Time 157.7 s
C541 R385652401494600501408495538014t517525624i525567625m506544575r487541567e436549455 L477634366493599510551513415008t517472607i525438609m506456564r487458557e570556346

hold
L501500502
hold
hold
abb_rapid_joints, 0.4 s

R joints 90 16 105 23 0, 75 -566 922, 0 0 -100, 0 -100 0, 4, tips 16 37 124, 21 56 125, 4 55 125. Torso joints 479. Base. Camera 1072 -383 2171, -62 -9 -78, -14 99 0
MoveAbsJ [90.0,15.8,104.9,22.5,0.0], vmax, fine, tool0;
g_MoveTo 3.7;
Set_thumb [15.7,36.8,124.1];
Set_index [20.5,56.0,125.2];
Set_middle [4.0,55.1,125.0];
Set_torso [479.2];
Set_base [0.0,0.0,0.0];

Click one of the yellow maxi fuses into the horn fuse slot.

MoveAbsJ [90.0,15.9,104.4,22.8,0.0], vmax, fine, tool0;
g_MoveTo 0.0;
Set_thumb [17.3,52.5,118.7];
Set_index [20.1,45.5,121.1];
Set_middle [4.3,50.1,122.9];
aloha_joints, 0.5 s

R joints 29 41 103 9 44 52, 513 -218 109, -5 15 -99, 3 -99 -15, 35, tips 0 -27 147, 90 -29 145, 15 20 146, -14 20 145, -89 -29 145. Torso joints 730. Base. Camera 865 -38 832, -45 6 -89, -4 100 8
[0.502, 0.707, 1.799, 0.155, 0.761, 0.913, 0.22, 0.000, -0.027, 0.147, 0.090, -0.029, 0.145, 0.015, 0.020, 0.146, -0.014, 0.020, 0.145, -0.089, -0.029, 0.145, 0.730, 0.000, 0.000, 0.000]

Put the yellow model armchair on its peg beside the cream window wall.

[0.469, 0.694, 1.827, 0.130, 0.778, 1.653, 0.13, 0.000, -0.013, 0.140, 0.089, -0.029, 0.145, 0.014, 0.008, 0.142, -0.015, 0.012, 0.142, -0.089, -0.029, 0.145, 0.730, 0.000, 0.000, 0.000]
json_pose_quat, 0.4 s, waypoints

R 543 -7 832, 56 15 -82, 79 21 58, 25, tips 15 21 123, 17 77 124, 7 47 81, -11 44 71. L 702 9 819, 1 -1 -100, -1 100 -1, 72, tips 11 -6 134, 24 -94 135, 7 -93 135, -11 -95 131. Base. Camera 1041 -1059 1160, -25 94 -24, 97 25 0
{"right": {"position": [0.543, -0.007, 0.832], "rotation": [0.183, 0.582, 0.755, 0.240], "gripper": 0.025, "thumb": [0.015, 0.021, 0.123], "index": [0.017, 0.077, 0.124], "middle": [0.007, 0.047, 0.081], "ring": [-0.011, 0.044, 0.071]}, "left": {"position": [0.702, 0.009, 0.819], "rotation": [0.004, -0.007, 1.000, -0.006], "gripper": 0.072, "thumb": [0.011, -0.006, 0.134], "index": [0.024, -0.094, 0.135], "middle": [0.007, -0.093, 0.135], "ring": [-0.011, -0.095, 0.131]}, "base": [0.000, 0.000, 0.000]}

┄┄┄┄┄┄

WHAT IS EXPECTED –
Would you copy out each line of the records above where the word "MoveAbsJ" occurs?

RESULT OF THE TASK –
MoveAbsJ [90.0,15.8,104.9,22.5,0.0], vmax, fine, tool0;
MoveAbsJ [90.0,15.9,104.4,22.8,0.0], vmax, fine, tool0;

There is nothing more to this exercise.